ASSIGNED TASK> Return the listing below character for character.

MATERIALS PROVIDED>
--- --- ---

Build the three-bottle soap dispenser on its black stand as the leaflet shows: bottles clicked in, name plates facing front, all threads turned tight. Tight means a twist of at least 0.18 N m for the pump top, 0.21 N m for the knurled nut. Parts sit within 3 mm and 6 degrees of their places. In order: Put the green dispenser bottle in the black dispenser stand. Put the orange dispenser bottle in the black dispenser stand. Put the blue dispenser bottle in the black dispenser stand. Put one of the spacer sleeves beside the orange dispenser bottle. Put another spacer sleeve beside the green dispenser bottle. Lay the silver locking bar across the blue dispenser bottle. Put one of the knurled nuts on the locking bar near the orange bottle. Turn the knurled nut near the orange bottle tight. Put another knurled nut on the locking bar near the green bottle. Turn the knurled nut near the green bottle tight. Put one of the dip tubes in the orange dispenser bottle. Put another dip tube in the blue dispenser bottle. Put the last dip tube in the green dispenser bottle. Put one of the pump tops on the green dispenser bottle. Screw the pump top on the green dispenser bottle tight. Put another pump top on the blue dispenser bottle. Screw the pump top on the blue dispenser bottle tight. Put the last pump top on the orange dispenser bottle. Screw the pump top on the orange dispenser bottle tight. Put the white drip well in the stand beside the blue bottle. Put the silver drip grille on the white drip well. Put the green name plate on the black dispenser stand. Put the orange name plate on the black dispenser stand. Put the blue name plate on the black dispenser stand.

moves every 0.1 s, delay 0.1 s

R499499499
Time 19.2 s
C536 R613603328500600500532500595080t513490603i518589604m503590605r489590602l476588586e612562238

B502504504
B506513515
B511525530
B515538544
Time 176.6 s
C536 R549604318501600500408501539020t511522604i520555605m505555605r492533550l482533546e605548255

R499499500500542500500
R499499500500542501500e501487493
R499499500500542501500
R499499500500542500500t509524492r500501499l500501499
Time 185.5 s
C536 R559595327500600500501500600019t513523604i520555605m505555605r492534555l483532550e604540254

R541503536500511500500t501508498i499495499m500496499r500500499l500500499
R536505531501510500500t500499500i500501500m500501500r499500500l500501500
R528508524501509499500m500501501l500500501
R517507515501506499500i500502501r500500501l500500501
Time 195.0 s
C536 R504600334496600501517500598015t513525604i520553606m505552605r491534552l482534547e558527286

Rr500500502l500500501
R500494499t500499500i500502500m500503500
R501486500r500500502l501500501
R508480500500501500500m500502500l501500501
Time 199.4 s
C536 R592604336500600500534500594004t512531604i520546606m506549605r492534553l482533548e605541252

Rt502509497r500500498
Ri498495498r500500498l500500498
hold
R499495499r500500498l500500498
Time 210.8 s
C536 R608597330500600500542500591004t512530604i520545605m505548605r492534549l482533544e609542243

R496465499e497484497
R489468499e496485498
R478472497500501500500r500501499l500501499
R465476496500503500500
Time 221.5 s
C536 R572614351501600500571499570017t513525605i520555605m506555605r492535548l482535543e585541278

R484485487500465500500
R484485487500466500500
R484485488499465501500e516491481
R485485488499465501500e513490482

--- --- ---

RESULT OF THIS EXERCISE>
Build the three-bottle soap dispenser on its black stand as the leaflet shows: bottles clicked in, name plates facing front, all threads turned tight. Tight means a twist of at least 0.18 N m for the pump top, 0.21 N m for the knurled nut. Parts sit within 3 mm and 6 degrees of their places. In order: Put the green dispenser bottle in the black dispenser stand. Put the orange dispenser bottle in the black dispenser stand. Put the blue dispenser bottle in the black dispenser stand. Put one of the spacer sleeves beside the orange dispenser bottle. Put another spacer sleeve beside the green dispenser bottle. Lay the silver locking bar across the blue dispenser bottle. Put one of the knurled nuts on the locking bar near the orange bottle. Turn the knurled nut near the orange bottle tight. Put another knurled nut on the locking bar near the green bottle. Turn the knurled nut near the green bottle tight. Put one of the dip tubes in the orange dispenser bottle. Put another dip tube in the blue dispenser bottle. Put the last dip tube in the green dispenser bottle. Put one of the pump tops on the green dispenser bottle. Screw the pump top on the green dispenser bottle tight. Put another pump top on the blue dispenser bottle. Screw the pump top on the blue dispenser bottle tight. Put the last pump top on the orange dispenser bottle. Screw the pump top on the orange dispenser bottle tight. Put the white drip well in the stand beside the blue bottle. Put the silver drip grille on the white drip well. Put the green name plate on the black dispenser stand. Put the orange name plate on the black dispenser stand. Put the blue name plate on the black dispenser stand.

moves every 0.1 s, delay 0.1 s

R499499499
Time 19.2 s
C536 R613603328500600500532500595080t513490603i518589604m503590605r489590602l476588586e612562238

B502504504
B506513515
B511525530
B515538544
Time 176.6 s
C536 R549604318501600500408501539020t511522604i520555605m505555605r492533550l482533546e605548255

R499499500500542500500
R499499500500542501500e501487493
R499499500500542501500
R499499500500542500500t509524492r500501499l500501499
Time 185.5 s
C536 R559595327500600500501500600019t513523604i520555605m505555605r492534555l483532550e604540254

R541503536500511500500t501508498i499495499m500496499r500500499l500500499
R536505531501510500500t500499500i500501500m500501500r499500500l500501500
R528508524501509499500m500501501l500500501
R517507515501506499500i500502501r500500501l500500501
Time 195.0 s
C536 R504600334496600501517500598015t513525604i520553606m505552605r491534552l482534547e558527286

Rr500500502l500500501
R500494499t500499500i500502500m500503500
R501486500r500500502l501500501
R508480500500501500500m500502500l501500501
Time 199.4 s
C536 R592604336500600500534500594004t512531604i520546606m506549605r492534553l482533548e605541252

Rt502509497r500500498
Ri498495498r500500498l500500498
hold
R499495499r500500498l500500498
Time 210.8 s
C536 R608597330500600500542500591004t512530604i520545605m505548605r492534549l482533544e609542243

R496465499e497484497
R489468499e496485498
R478472497500501500500r500501499l500501499
R465476496500503500500
Time 221.5 s
C536 R572614351501600500571499570017t513525605i520555605m506555605r492535548l482535543e585541278

R484485487500465500500
R484485487500466500500
R484485488499465501500e516491481
R485485488499465501500e513490482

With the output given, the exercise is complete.